I open the top file as he speaks, Ishikawa Yori

‘Thirty years old and the wife of a tailor, Ishikawa was an evacuee living at Imaichimachi, Kami Tsuga-gun. She was last seen on the twenty-second of June last year, waiting for a train at Shin-Tochigi station and then travelling on a bus from Tochigi station to Manako station, which is near to where her body was found. We believe that Ishikawa died some time towards the end of June last year but her body was not discovered until…’

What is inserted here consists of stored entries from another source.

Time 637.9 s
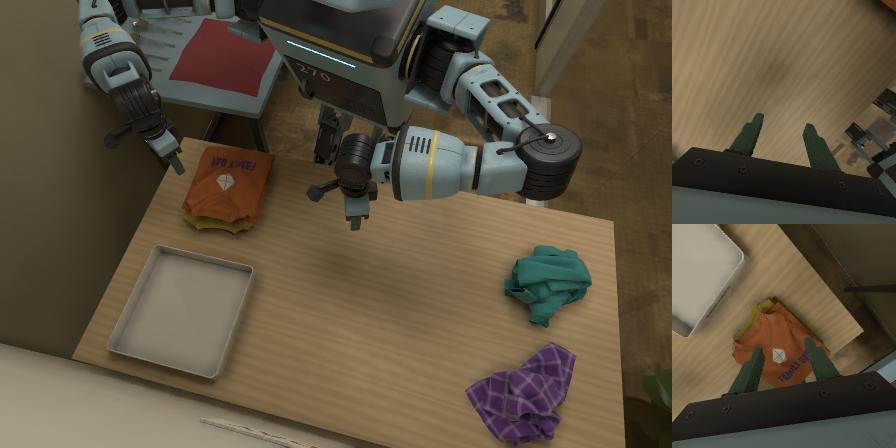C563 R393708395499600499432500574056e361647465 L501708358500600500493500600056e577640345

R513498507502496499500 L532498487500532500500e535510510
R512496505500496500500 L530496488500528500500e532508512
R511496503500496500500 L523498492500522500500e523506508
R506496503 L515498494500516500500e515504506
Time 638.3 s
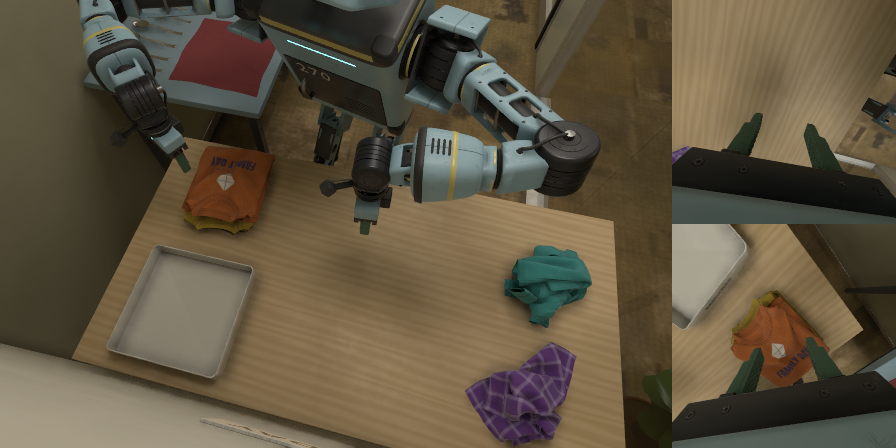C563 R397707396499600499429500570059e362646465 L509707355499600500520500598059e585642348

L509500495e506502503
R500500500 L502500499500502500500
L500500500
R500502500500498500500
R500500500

‘The tenth of September,’ I read –

‘Yes, the tenth of September,’ continues Chief Tachibana. ‘Thank you. An old farmer had gone up into the woods at Manako-mura to pick leaves to smoke as a tobacco substitute and that’s when he found the body, or the skeleton as it was by that time…’

‘But it was never treated as murder?’ asks Ishida.

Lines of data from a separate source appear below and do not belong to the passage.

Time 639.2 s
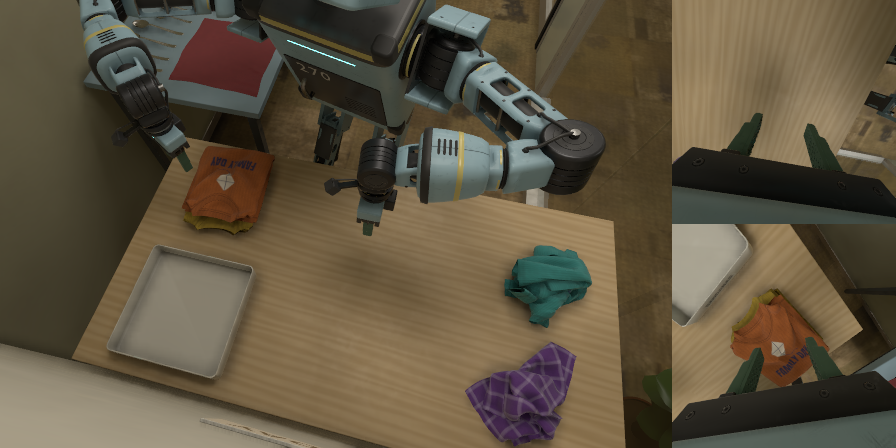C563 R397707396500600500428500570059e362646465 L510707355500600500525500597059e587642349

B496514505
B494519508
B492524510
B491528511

‘Difficult,’ says Tachibana. ‘Because of the state of the body and also, of course, there are many animals in these woods.’

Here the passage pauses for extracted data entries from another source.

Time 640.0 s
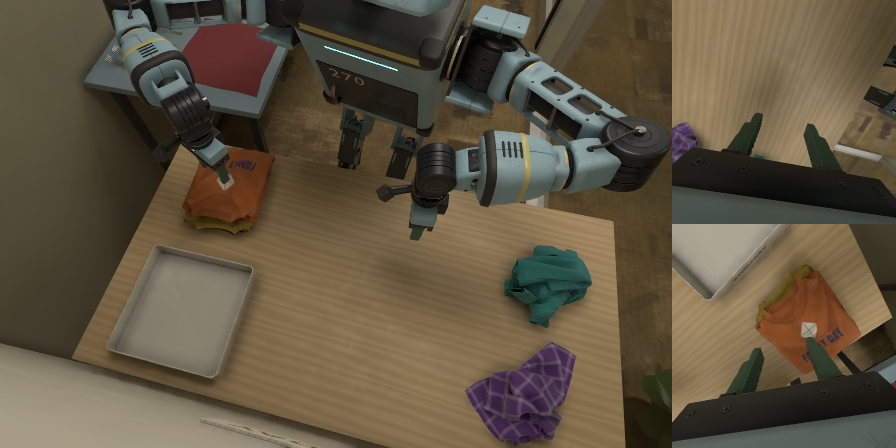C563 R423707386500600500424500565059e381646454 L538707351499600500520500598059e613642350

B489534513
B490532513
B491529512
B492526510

I pick up the second file. There is no name on this second file. I hold up the second file. I ask Tachibana, ‘And this one?’

‘Even more difficult,’ says Tachibana. ‘The owner of a small mountain at Kiyosu-mura, again this is Kami Tsuga-gun, he’d gone up onto the slopes to prune away some of the branches around his cypress trees and he came upon a perfect skeleton. This was only last month and we think the body may have been there for over a year.’

I ask, ‘Did you find out anything else about the body?’

‘Yes,’ says Tachibana. ‘The autopsy was conducted in Utsunomiya and although we were unable to determine the exact cause of death we do believe it to have been the body a young woman aged approximately twenty to twenty-five years…’

‘But again you had it listed as ikidaore?’

‘Yes,’ he says again. ‘Ikidaore.’

‘Why?’ I ask him. ‘You find many such bodies, do you?’

Tachibana nods. Tachibana says, ‘In the last three or four years, yes. Older people particularly, they come out here from Tokyo to scavenge and they get lost in the woods. They have never been out here before. In the summer, some simply collapse of exhaustion. Others, in the winter, lose their way and freeze in the night…’

‘But these two weren’t old,’ says Ishida. ‘You often get young women walking in your woods, dropping down dead, do you?’

‘They were younger, yes,’ says Tachibana. ‘But we do get younger ones, but for different reasons. Only two days ago, for example, in some other woods, we found the body of a twenty-three or twenty-five-year-old woman. Dead about one month and animals had been there but we know it wasn’t murder. It was suicide.’

‘How do you know?’ asks Ishida. ‘If animals…’

‘Well, this one had at least left us a suicide note.’

‘What did it say?’ I ask. ‘This suicide note?’

‘That she had lost all her relatives during the war. That she was completely alone. That she saw no point in living any more –

‘She was from Tokyo too,’ he says. ‘Mitaka.’